Quando inserimos o termo “interdisciplinaridade” na pesquisa a quantidade de resultados diminui nas bases Scieloe ScienceDirect para 1, já nas bases Lilacs, Pubmed e RICYT não são encontrados resultados, enquanto na pesquisa do Google Acadêmicoos resultados sobem para 34.500 (tabela 2). Esse número elevado na pesquisa do GoogleAcadêmico se dá pelo fato dele buscar todos os tipos de artigos que citem um dos descritos de maneira geral, não apenas os que relacionam esses descritores. Quando lê-se um pouco sobre os textos, como seus títulos e resumos verifica-se que muitos deles não relacionam a inovação tecnológica em saúde e a interdisciplinaridade.

Tabela 2 – Resultados da busca “Interdisciplinaridade e Inovação Tecnológica em Saúde”

Tabela 3 – Resultados da busca “Interdisciplinaridade e Inovação Tecnológica”
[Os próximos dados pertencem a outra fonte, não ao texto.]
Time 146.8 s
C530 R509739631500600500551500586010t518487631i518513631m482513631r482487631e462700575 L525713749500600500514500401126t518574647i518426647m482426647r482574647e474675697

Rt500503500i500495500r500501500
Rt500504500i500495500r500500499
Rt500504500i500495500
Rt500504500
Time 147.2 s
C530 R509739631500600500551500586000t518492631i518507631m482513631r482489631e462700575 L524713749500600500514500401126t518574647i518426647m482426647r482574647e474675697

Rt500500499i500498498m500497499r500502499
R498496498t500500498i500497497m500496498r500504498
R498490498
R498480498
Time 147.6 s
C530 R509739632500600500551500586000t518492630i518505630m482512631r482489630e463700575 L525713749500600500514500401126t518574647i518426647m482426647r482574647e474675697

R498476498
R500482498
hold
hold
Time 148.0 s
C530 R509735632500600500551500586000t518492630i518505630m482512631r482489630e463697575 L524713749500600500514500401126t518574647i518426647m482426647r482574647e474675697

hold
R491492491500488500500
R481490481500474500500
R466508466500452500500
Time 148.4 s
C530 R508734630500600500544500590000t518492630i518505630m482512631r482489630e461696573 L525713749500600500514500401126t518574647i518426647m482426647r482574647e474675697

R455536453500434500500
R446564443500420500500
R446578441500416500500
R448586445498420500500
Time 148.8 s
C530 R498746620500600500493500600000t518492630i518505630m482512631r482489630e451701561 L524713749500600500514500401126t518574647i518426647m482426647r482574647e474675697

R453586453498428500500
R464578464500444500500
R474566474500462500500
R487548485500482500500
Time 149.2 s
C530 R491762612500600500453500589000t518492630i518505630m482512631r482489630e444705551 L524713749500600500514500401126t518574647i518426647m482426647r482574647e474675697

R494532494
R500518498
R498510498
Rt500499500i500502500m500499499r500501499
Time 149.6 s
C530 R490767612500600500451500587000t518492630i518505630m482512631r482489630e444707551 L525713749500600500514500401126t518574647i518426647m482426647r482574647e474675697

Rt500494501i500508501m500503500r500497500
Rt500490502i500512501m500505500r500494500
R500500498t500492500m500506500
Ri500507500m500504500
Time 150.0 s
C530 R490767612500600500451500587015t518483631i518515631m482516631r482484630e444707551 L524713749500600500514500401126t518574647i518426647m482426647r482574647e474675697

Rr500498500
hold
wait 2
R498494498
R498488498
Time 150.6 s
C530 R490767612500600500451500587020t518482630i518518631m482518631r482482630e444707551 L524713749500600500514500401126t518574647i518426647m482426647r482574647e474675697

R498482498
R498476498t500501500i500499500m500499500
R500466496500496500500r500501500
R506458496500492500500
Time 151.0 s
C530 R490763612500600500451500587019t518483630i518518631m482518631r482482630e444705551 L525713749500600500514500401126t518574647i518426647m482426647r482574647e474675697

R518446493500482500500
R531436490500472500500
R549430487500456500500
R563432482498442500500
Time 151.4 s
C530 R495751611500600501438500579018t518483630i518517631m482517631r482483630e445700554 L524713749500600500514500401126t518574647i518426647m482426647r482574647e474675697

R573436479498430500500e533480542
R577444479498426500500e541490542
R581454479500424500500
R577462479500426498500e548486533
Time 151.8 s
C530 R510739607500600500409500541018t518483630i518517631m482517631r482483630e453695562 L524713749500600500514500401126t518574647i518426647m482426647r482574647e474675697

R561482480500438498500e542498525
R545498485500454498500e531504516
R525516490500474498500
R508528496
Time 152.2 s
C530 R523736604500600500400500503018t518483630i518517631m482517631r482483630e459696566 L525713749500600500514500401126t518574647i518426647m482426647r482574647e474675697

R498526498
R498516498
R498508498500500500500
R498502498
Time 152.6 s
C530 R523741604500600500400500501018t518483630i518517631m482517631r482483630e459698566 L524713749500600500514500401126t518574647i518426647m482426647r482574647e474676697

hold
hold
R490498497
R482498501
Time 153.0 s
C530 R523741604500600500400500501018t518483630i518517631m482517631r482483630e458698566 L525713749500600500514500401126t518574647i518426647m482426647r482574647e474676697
Outra forma de busca utilizada foi inserindo os termos “interdisciplinaridade e inovação tecnológica”, para verificar se havia mais artigos nas bases de dados que pudessem ser relevantes para a temática abordada. Nas bases Lilacs, PubMed e RICYT não foram encontrados textos que envolvessem ambos os descritores. Isso se dá pelo fato de serem, as duas primeiras, bases voltadas para publicações relacionadas apenas ao setor de saúde, enquanto a RICYT é uma biblioteca voltada para a ciência e tecnologia e não aborda outras temáticas, como é o caso da interdisciplinaridade. Na Scielo foram encontrados 3 resultados, na ScienceDirect 4 resultados e na pesquisa realizada no Google Acadêmico os resultados encontrados foram de aproximadamente 49.000 (tabela 3), o que ocorre pelo mesmo motivo citado anteriormente.

Dos textos analisados foram então selecionados os mais pertinentes, construindo uma ideia sobre a inovação tecnológica no setor de saúde e o papel da interdisciplinaridade nessa inovação.

DISCUSSÃO

O processo de inovação tecnológica pode ser visto de duas formas, uma chamada de inovação incremental, a qual destina-se a algum tipo de melhoria em um produto, um processo ou na organização de uma empresa, sem modificar de forma expressiva a forma como o produto é. A alteração do design de um produto, a diminuição na utilização de materiais, a melhoria na qualidade de um produto, ou até mesmo o aumento da produtividade de uma empresa, todos estes são exemplos de inovações do tipo incrementais. Por outro lado, existem as inovações do tipo radical, as quais referem-se à inserção de um novo produto no mercado, criando novos mercados e novas possibilidades (LEIFER et al., 2002; TIRONI; CRUZ,2008;LORENZETTI et al. 2012).

No Brasil a lei 10.973 de 02 de dezembro de 2004estabelece medidas que incentivem à inovação, pesquisa científica e tecnológica, definindo no artigo 2º, no item IV que a “inovação refere-se à introdução de uma novidade, ou o aperfeiçoamento no ambiente produtivo e social, que resulte em novos produtos, serviços ou processos, ou que compreenda a agregação de novas funcionalidades ou características a produtos, serviços ou processos já existentes, que possa resultar em melhorias e em efetivo ganho de qualidade ou desempenho” (BRASIL, 2004).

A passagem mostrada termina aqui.